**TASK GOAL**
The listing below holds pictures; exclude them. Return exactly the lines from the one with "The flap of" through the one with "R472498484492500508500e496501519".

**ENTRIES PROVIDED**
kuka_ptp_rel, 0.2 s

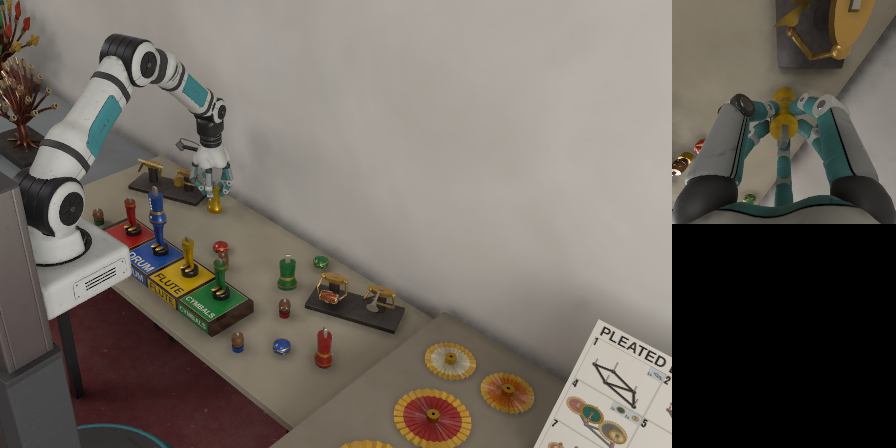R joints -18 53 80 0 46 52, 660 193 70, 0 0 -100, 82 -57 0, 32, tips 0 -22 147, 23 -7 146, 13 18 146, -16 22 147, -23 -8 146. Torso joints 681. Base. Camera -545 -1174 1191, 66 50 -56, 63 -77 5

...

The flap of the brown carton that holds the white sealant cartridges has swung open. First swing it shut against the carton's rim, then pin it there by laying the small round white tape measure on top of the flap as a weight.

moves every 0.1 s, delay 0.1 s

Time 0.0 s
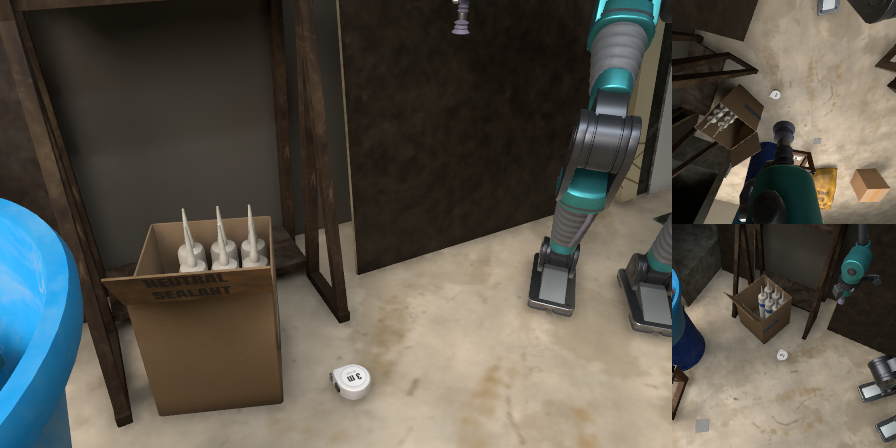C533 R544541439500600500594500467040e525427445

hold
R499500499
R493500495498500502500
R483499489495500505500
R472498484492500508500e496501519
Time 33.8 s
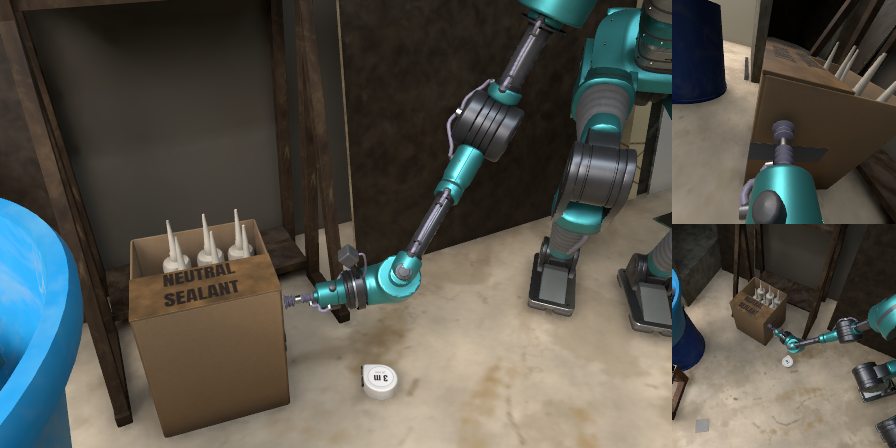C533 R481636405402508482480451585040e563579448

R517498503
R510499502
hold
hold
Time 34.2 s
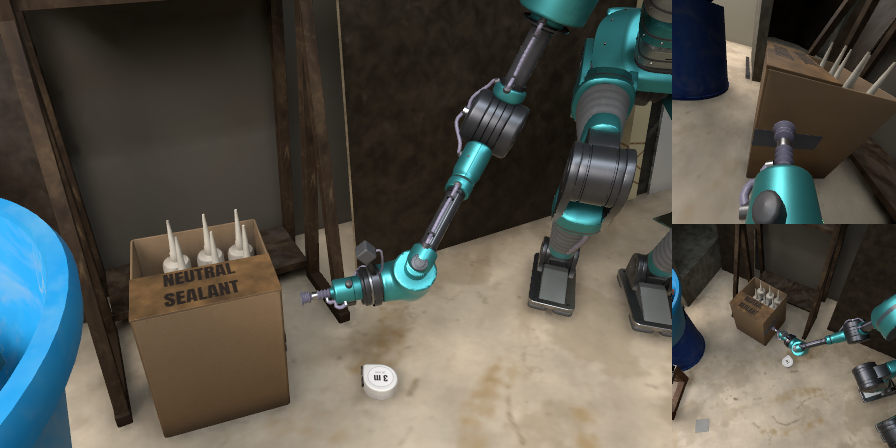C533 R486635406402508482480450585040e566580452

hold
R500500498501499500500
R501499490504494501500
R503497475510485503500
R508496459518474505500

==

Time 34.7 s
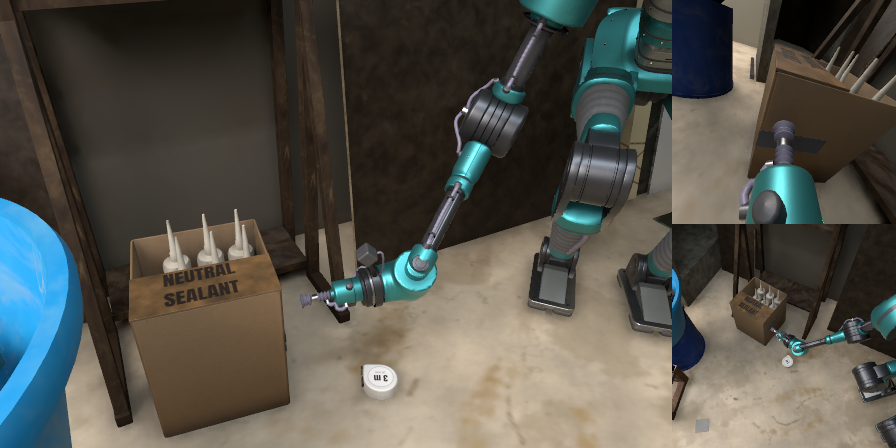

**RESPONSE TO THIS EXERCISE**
The flap of the brown carton that holds the white sealant cartridges has swung open. First swing it shut against the carton's rim, then pin it there by laying the small round white tape measure on top of the flap as a weight.

moves every 0.1 s, delay 0.1 s

Time 0.0 s
C533 R544541439500600500594500467040e525427445

hold
R499500499
R493500495498500502500
R483499489495500505500
R472498484492500508500e496501519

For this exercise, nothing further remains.